CF1250J The Parade

The Berland Army is preparing for a large military parade. It is already decided that the soldiers participating in it will be divided into $ k $ rows, and all rows will contain the same number of soldiers. Of course, not every arrangement of soldiers into $ k $ rows is suitable. Heights of all soldiers in the same row should not differ by more than $ 1 $ . The height of each soldier is an integer between $ 1 $ and $ n $ . For each possible height, you know the number of soldiers having this height. To conduct a parade, you have to choose the soldiers participating in it, and then arrange all of the chosen soldiers into $ k $ rows so that both of the following conditions are met: - each row has the same number of soldiers, - no row contains a pair of soldiers such that their heights differ by $ 2 $ or more. Calculate the maximum number of soldiers who can participate in the parade.
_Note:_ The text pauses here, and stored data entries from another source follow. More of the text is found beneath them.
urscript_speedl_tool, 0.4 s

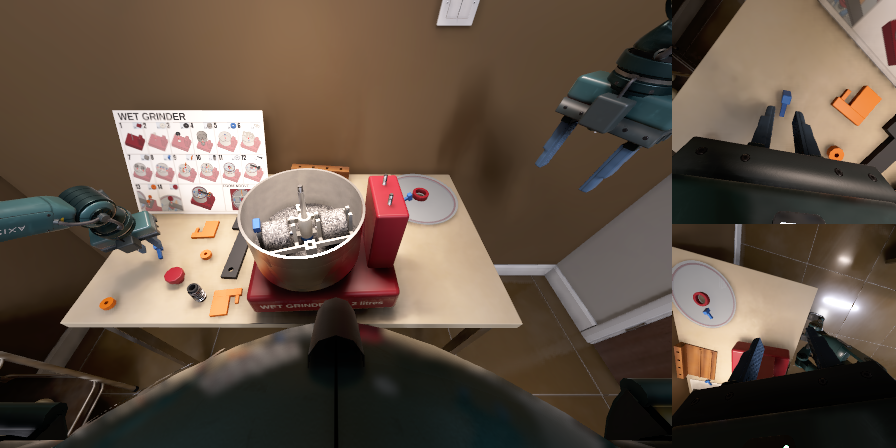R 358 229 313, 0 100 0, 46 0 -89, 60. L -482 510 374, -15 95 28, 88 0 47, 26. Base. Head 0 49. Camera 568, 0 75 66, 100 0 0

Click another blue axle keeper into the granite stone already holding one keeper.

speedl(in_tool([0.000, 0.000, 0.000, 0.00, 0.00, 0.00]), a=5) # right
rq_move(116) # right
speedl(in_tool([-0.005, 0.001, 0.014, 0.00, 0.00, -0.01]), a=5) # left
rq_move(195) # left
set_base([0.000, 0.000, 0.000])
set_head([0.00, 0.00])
The first line contains one integer $ t $ ( $ 1 \le t \le 10000 $ ) — the number of test cases. Then the test cases follow. Each test case begins with a line containing two integers $ n $ and $ k $ ( $ 1 \le n \le 30000 $ , $ 1 \le k \le 10^{12} $ ) — the number of different heights of soldiers and the number of rows of soldiers in the parade, respectively. The second (and final) line of each test case contains $ n $ integers $ c_1 $ , $ c_2 $ , ..., $ c_n $ ( $ 0 \le c_i \le 10^{12} $ ), where $ c_i $ is the number of soldiers having height $ i $ in the Berland Army. It is guaranteed that the sum of $ n $ over all test cases does not exceed $ 30000 $ .

For each test case, print one integer — the maximum number of soldiers that can participate in the parade.
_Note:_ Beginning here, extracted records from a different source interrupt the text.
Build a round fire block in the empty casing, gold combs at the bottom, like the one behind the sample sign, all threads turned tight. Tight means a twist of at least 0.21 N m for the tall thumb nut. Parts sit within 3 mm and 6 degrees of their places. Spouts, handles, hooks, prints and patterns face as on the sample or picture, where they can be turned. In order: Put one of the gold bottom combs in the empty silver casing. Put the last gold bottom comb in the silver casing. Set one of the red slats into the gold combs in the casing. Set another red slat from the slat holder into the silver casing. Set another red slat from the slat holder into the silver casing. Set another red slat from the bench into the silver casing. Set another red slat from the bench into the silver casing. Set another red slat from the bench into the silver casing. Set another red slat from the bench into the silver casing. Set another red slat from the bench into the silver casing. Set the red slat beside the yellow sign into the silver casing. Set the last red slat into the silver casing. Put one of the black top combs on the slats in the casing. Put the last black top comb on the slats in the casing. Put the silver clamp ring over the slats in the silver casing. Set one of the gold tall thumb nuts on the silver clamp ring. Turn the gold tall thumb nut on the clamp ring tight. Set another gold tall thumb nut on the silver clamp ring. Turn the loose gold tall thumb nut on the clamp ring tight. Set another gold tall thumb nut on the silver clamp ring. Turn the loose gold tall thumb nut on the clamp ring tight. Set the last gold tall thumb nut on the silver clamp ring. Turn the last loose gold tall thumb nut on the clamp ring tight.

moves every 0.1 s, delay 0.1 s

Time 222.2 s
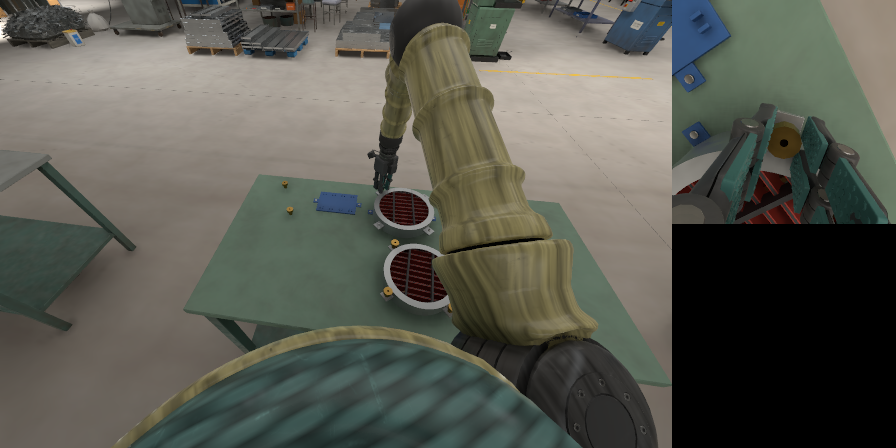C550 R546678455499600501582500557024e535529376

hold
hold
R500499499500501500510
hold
Explanations for the example test cases: 1. the heights of soldiers in the rows can be: $ [3, 3, 3, 3] $ , $ [1, 2, 1, 1] $ , $ [1, 1, 1, 1] $ , $ [3, 3, 3, 3] $ (each list represents a row); 2. all soldiers can march in the same row; 3. $ 33 $ soldiers with height $ 1 $ in each of $ 3 $ rows; 4. all soldiers can march in the same row; 5. all soldiers with height $ 2 $ and $ 3 $ can march in the same row.